The Effect of Endomucin on Cell Surface Receptor Signaling Is Specific for Vascular Endothelial Growth Factor Receptor 2.

Endomucin (EMCN) is a mucin-like glycoprotein selectively expressed by venous and capillary endothelium and, as a component of the endothelial glycocalyx, inhibits leukocyte adhesion. Previously our lab has determined that EMCN interacts with VEGFR2 and that its depletion inhibits VEGF165-induced VEGFR2 clathrin-mediated endocytosis and angiogenesis-related functions. We examined whether other tyrosine kinase receptors required the presence of EMCN or if EMCN regulates specifically VEGF165-induced VEGFR2 signaling. Thus, we investigated the role of EMCN in receptor internalization and signaling for VEGF121/VEGFR2, VEGF165/VEGFR1, and basic fibroblast growth factor (FGF-2)/FGF receptor 1 (FGFR1).
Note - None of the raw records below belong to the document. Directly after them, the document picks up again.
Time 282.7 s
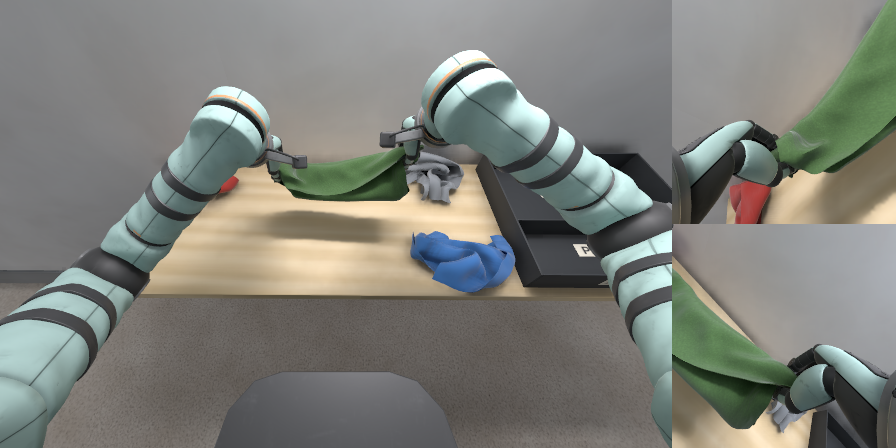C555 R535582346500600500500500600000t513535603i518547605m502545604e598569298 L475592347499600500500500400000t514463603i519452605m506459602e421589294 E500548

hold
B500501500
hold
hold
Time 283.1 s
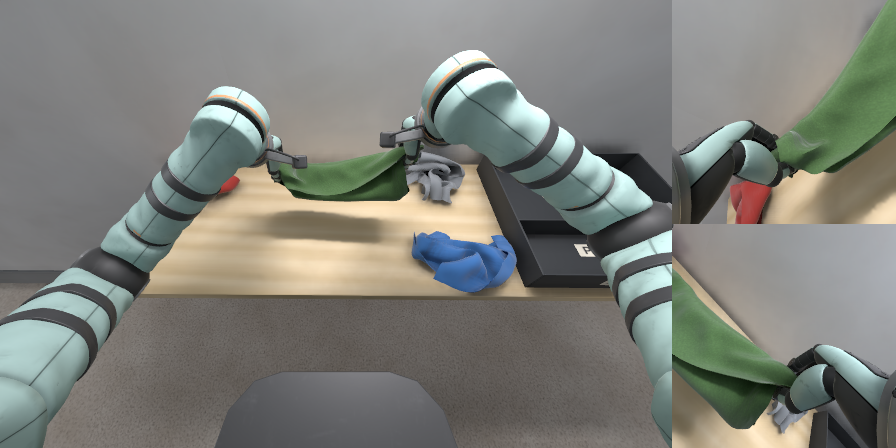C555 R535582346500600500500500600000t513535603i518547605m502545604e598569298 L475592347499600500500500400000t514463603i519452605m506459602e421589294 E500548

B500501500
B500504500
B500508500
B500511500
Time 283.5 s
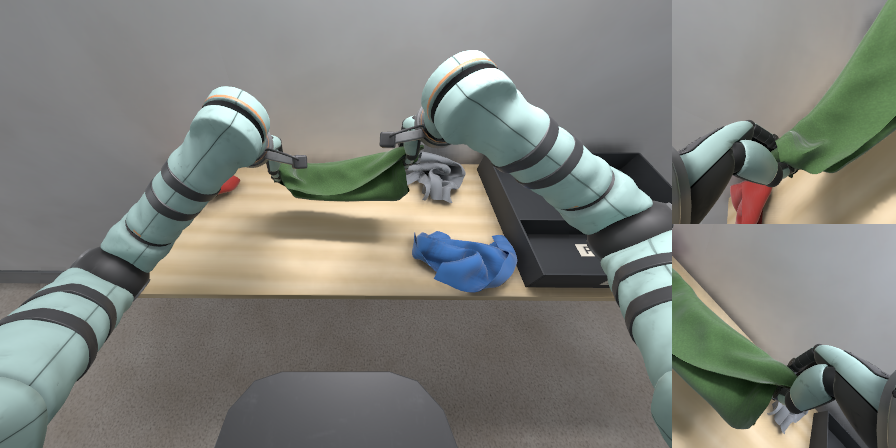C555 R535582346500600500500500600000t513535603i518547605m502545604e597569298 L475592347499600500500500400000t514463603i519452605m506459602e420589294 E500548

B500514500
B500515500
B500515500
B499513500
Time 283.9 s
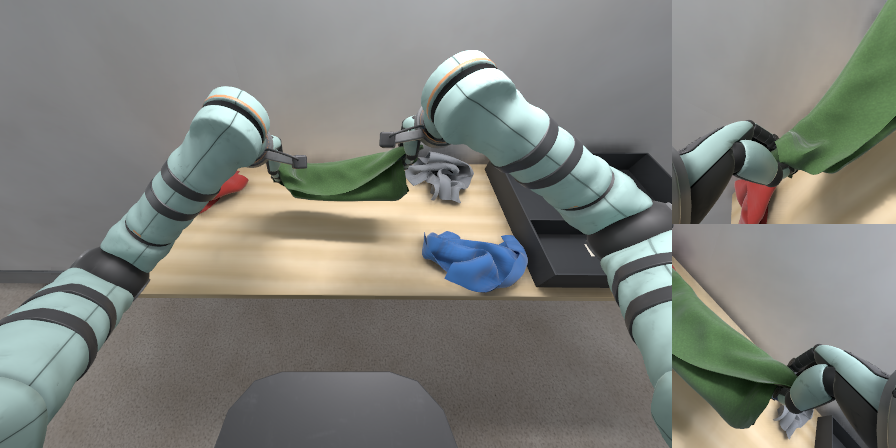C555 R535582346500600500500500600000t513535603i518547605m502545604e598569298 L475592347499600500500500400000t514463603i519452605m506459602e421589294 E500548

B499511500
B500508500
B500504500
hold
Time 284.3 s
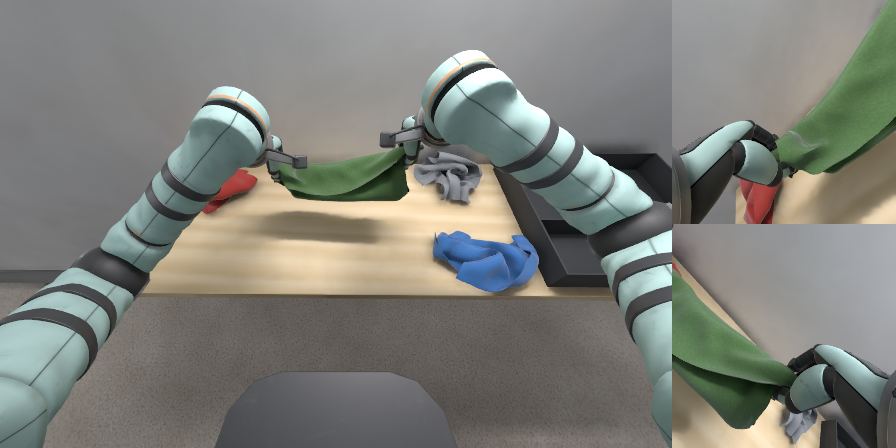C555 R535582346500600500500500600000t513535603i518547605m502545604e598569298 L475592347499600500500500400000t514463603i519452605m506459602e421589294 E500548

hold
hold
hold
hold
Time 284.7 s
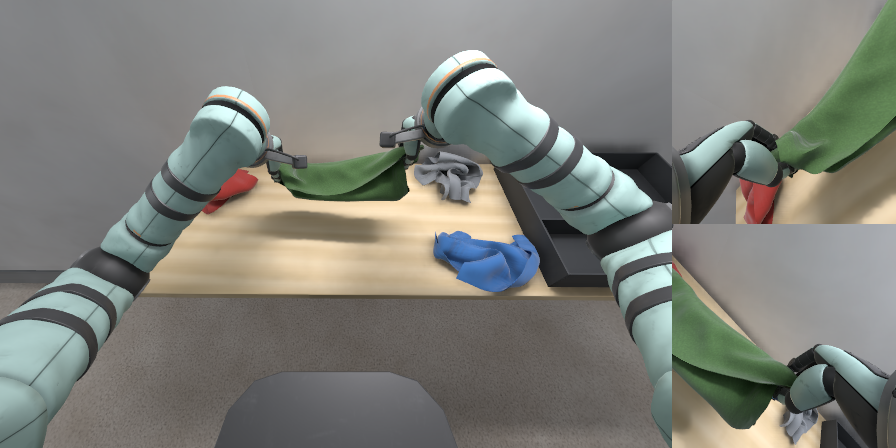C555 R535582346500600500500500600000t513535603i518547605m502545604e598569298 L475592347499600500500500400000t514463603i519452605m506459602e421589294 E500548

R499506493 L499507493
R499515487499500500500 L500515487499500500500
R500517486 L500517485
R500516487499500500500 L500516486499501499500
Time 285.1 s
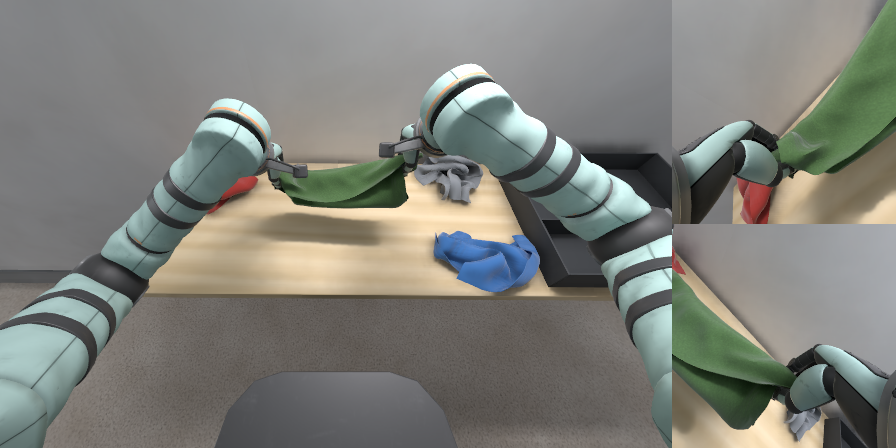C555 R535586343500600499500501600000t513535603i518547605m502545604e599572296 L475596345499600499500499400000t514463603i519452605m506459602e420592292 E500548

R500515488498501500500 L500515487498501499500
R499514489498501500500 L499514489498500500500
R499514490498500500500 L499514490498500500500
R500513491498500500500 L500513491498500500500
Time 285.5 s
Human retinal microvascular endothelial cell (HREC) migration was determined using a scratch wound-healing assay in which the extent of cell migration over a 16 hr period was quantified. EMCN mRNA depletion (95%, P<0.05) was achieved using siRNA. Equal molar concentration of VEGF165 (10 ng/ml) and VEGF121 (7.28 ng/ml), and FGF-2 at 10 ng/ml induced significant migration of HRECs compared to untreated controls (1.15 ± 0.02 vs. 1 ± 0.02, P=0.0027, 1.19 ± 0.03 vs. 1 ± 0.02, P<0.0001, 1.25 ± 0.04 vs. 1 ± 0.03, P<0.0001, respectively and n=12 for all groups). EMCN knockdown resulted in a significant decrease in cell migration stimulated by VEGF165 and VEGF121 compared to control (1.01 ± 0.02 vs. 1.15 ± 0.04, P=0.0061, 1.04 ± 0.04 vs. 1.19 ± 0.05, P=0.0021, n=12). EMCN knockdown did not decrease FGF-2-induced migration compared to control (1.218 ± 0.08 vs. 1.248 ± 0.06, P=1.0, n=12). To determine internalization of cell surface receptors HREC surface proteins were labeled using sulfo-NHS-SS biotin, isolated using neutral-avidin beads and analyzed by western blot. Obtained values represent remaining receptor at the cell surface. EMCN knockdown did not influence VEGF165-induced VEGFR1 internalization (0.625 ± 0.11 vs. 0.386 ± 0.08, P=0.11, n=6), or FGF-2-induced FGFR1 internalization (0.734 ± 0.075 vs. 0.769 ± 0.074, p=0.74 n=7). These data suggest that EMCN modulates VEGFR2 internalization and function induced by both VEGF165 and VEGF121 isoforms, but does not impact VEGF165-induced VEGFR1 or FGF-2-induced FGFR1 internalization and function. These data support that the effects of EMCN on angiogenesis occur specifically through modulation of VEGFR2 function.